Les sorties du modèle
m1 <- gam(out ~ s(x) + s(y) + s(z), data=dat)
> summary(m1)
#
# Family: gaussian
# Link function: identity
#
# Formula:
# out ~ s(x) + s(y) + s(z)
#
# Parametric coefficients:
# Estimate Std. Error t value Pr(>|t|)
# (Intercept) -7.502e-16 1.209e-01 0 1
#
# Approximate significance of smooth terms:
# edf Ref.df F p-value
# s(x) 4.005 4.716 1.810 0.136
# s(y) 8.799 8.951 4.032 4.01e-05 ***
# s(z) 7.612 8.526 5.649 4.83e-07 ***
# ---
# Signif. codes: 0 ‘***’ 0.001 ‘**’ 0.01 ‘*’ 0.05 ‘.’ 0.1 ‘ ’ 1
#
# R-sq.(adj) = 0.213 Deviance explained = 24.8%
# GCV = 6.9741 Scale est. = 6.6459 n = 455
> AIC(m1)
#[1] 2175.898
> m2 <- gam(out ~ s(y) + s(z), data=dat)
> summary(m2)
#
# Family: gaussian
# Link function: identity
#
# Formula:
# out ~ s(y) + s(z)
#
# Parametric coefficients:
# Estimate Std. Error t value Pr(>|t|)
# (Intercept) 1.705e-15 1.228e-01 0 1
#
# Approximate significance of smooth terms:
# edf Ref.df F p-value
# s(y) 8.726 8.968 5.137 6.78e-07 ***
# s(z) 8.110 8.793 5.827 1.55e-07 ***
# ---
# Signif. codes: 0 ‘***’ 0.001 ‘**’ 0.01 ‘*’ 0.05 ‘.’ 0.1 ‘ ’ 1
#
# R-sq.(adj) = 0.187 Deviance explained = 21.7%
# GCV = 7.144 Scale est. = 6.8639 n = 455
> AIC(m2)
#[1] 2187.168
> anova(m1, m2, test="F")
# Analysis of Deviance Table
#
# Model 1: out ~ s(x) + s(y) + s(z)
# Model 2: out ~ s(y) + s(z)
# Resid.
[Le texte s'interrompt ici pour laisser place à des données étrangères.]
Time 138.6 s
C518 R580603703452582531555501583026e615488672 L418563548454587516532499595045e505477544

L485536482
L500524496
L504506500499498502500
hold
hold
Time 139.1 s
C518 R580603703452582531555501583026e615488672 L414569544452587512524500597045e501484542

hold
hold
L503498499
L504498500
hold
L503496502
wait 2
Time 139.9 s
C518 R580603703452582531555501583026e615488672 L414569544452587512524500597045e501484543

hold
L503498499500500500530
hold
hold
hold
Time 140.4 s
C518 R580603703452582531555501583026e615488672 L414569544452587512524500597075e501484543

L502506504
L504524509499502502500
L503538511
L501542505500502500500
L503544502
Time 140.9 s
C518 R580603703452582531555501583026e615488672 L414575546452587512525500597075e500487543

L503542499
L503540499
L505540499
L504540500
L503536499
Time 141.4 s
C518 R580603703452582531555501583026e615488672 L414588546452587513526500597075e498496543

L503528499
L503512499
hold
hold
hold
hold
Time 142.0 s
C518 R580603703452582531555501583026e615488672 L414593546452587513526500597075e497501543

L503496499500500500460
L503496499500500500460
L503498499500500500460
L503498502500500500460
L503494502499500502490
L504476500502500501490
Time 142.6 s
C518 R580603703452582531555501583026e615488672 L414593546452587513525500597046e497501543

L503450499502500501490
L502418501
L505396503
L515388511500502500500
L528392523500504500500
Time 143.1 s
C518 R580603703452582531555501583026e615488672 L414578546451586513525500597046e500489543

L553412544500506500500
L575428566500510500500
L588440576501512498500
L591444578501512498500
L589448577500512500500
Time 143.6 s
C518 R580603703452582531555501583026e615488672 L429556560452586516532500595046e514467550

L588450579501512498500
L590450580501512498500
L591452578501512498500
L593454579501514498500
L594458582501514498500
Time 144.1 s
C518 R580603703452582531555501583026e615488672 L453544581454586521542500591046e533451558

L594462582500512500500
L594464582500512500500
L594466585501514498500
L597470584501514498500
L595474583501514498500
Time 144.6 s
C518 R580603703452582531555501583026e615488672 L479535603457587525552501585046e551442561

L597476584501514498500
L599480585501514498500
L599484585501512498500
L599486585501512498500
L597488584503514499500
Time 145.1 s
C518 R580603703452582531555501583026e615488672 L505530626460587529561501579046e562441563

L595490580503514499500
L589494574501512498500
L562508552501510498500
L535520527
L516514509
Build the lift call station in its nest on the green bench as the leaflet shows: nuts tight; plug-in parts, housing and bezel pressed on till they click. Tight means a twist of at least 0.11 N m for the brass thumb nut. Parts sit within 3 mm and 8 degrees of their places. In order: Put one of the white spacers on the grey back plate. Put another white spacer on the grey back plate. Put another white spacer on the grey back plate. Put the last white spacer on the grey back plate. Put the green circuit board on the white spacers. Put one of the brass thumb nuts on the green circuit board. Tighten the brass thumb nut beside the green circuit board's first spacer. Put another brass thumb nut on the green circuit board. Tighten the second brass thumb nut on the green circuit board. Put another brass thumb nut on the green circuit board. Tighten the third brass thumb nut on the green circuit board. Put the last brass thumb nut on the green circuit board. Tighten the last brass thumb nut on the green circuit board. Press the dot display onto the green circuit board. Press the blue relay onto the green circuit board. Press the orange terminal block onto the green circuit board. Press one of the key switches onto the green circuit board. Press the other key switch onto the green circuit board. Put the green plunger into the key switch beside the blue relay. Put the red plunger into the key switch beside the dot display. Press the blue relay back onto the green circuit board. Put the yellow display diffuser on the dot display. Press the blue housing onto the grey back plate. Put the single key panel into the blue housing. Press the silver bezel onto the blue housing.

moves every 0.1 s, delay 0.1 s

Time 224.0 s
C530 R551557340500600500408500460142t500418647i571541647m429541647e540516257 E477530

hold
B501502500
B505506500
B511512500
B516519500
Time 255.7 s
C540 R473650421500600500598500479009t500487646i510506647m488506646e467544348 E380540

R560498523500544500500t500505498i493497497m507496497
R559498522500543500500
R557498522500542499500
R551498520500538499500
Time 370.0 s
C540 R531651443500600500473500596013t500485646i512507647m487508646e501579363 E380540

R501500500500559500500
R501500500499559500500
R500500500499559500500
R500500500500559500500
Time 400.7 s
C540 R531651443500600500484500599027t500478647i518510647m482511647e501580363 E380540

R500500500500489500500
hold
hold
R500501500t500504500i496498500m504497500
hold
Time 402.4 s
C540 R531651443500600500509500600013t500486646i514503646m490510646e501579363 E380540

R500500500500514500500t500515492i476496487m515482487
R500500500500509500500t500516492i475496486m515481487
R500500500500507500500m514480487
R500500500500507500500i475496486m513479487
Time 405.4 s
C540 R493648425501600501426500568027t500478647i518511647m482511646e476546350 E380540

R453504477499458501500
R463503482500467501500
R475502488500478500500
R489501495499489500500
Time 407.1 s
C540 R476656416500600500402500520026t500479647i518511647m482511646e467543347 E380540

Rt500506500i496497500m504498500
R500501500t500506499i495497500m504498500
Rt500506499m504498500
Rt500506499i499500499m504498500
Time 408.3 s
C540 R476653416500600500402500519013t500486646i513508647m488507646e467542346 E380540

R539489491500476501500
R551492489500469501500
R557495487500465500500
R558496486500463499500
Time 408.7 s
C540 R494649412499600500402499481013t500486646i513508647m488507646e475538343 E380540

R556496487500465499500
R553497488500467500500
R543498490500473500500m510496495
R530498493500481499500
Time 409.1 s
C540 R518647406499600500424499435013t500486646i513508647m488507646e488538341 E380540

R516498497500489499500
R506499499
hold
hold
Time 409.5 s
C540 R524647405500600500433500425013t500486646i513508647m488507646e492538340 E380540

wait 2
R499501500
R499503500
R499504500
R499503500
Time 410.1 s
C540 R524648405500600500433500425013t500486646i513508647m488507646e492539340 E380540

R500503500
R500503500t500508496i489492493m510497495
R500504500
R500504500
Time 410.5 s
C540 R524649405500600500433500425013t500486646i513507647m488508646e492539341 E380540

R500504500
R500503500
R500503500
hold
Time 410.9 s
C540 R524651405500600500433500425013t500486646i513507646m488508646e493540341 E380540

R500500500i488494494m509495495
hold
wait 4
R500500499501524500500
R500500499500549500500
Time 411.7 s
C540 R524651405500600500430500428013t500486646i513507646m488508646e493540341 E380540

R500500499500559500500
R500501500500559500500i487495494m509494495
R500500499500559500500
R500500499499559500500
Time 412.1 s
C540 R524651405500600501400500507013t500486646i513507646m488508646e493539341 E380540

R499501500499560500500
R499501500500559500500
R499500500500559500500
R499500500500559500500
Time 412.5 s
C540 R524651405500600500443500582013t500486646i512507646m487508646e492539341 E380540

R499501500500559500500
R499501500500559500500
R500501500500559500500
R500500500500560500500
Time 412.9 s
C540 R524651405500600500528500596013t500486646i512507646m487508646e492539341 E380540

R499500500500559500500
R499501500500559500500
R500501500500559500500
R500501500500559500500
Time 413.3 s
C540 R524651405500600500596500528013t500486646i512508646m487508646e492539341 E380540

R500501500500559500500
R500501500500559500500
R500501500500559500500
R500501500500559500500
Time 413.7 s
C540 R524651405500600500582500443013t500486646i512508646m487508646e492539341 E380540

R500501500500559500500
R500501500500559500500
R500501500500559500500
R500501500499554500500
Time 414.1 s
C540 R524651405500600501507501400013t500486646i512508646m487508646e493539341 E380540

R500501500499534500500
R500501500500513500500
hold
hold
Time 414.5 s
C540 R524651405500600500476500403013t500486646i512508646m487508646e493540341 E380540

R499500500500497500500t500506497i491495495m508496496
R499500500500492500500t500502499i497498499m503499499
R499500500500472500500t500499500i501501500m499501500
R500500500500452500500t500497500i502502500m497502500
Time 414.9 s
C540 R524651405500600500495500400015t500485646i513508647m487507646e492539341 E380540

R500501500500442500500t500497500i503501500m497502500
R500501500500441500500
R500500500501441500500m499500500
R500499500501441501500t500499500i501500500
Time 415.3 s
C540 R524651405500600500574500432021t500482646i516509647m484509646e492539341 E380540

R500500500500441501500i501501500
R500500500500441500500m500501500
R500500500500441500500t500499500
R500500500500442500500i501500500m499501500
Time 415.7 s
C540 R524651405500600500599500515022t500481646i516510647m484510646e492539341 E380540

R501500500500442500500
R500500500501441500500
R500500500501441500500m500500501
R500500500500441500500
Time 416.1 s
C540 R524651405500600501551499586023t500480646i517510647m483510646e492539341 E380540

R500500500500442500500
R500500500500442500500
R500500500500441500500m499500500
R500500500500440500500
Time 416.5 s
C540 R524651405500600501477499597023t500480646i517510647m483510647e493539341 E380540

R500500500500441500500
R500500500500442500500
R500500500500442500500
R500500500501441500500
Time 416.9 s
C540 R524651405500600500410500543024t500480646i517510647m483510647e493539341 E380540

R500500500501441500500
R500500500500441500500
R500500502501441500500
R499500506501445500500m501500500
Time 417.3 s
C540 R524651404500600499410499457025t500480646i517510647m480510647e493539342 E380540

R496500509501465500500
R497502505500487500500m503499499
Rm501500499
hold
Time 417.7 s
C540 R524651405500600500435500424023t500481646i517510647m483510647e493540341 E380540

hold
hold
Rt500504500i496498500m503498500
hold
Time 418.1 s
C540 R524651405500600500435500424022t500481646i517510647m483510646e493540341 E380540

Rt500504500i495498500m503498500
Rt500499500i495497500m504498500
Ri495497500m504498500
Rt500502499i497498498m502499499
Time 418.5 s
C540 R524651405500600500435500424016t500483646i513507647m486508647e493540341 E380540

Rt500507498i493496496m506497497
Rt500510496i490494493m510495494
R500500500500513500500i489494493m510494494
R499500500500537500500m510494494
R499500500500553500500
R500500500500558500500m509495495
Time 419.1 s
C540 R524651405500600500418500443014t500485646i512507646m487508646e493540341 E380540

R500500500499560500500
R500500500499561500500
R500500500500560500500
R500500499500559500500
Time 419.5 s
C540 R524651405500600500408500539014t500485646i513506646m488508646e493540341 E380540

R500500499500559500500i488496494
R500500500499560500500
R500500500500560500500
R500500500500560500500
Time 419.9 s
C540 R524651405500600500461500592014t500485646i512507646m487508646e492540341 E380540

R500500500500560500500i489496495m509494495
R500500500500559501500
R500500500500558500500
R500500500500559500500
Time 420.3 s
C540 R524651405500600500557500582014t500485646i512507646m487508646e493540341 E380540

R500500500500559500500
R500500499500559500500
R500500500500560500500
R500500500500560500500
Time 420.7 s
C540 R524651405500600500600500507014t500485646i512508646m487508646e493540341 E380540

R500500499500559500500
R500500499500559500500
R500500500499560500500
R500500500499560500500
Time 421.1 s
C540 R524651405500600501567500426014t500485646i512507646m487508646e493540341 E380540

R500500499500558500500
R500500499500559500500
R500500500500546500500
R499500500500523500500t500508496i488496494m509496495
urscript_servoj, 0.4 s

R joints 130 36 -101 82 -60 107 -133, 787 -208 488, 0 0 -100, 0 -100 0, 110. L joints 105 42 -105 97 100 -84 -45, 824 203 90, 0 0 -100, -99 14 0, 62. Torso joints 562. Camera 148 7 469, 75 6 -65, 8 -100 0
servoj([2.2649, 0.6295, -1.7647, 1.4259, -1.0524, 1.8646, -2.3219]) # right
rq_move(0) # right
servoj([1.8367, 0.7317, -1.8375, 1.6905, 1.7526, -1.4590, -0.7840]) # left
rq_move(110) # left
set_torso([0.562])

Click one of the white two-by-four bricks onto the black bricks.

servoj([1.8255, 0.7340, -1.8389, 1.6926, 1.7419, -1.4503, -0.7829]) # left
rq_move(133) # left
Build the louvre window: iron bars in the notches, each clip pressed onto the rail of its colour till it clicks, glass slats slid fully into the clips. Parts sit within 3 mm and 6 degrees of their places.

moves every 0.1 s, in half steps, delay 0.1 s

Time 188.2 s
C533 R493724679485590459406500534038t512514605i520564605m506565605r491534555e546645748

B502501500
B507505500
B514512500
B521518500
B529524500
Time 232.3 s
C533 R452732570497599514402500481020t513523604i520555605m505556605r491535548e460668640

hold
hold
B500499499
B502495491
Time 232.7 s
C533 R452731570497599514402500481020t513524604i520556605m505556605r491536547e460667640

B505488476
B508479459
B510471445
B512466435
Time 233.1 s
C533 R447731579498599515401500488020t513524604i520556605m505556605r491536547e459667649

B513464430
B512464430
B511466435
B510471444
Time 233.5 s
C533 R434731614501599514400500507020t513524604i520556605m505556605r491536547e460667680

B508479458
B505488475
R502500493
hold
Df Resid. Dev Df Deviance F Pr(>F)
# 1 433.58 2881.6
# 2 437.16 3000.7 -3.5791 -119.1 5.0073 0.0009864 ***
EDIT : modèle ajouté à partir des commentaires
> summary(m3 <- gam(out ~ s(x) + s(y) + s(z), data=dat, select=TRUE))
#Family: gaussian
#Link function: identity
#Formula:
#out ~ s(x) + s(y) + s(z)
#Parametric coefficients:
# Estimate Std. Error t value Pr(>|t|)
#(Intercept) -1.588e-14 1.209e-01 0 1
#Approximate significance of smooth terms:
# edf Ref.df F p-value
#s(x) 4.424 9 1.750 0.00161 **
#s(y) 8.260 9 3.623 5.56e-06 ***
#s(z) 7.150 9 5.329 4.19e-09 ***
#---
#Signif. codes: 0 ‘***’ 0.001 ‘**’ 0.01 ‘*’ 0.05 ‘.’ 0.1 ‘ ’ 1
#R-sq.(adj) = 0.212 Deviance explained = 24.7%
#GCV = 6.9694 Scale est. = 6.6502 n = 455
select
, mais je suis encore plus incertain de la façon d'interpréter cela. Il en résulte un modèle avec des statistiques d'ajustement presque identiques (légèrement pires ) en termes de r2, aic, etc., mais la valeur de p pour le terme s (x) est maintenant beaucoup plus faible. Donc, si le paramètre ne diminue pas, ce qui change.
select = TRUE
?
mgcv::gam
fait une régression pénalisée. Lesselect = TRUE
termes définis et ensuite peuvent être supprimés du modèle lors de l'ajustement. Cependant, si votre objectif est la prédiction, je vous recommande d'utiliser des ensembles de données de formation et de test indépendants ou au moins une validation croisée.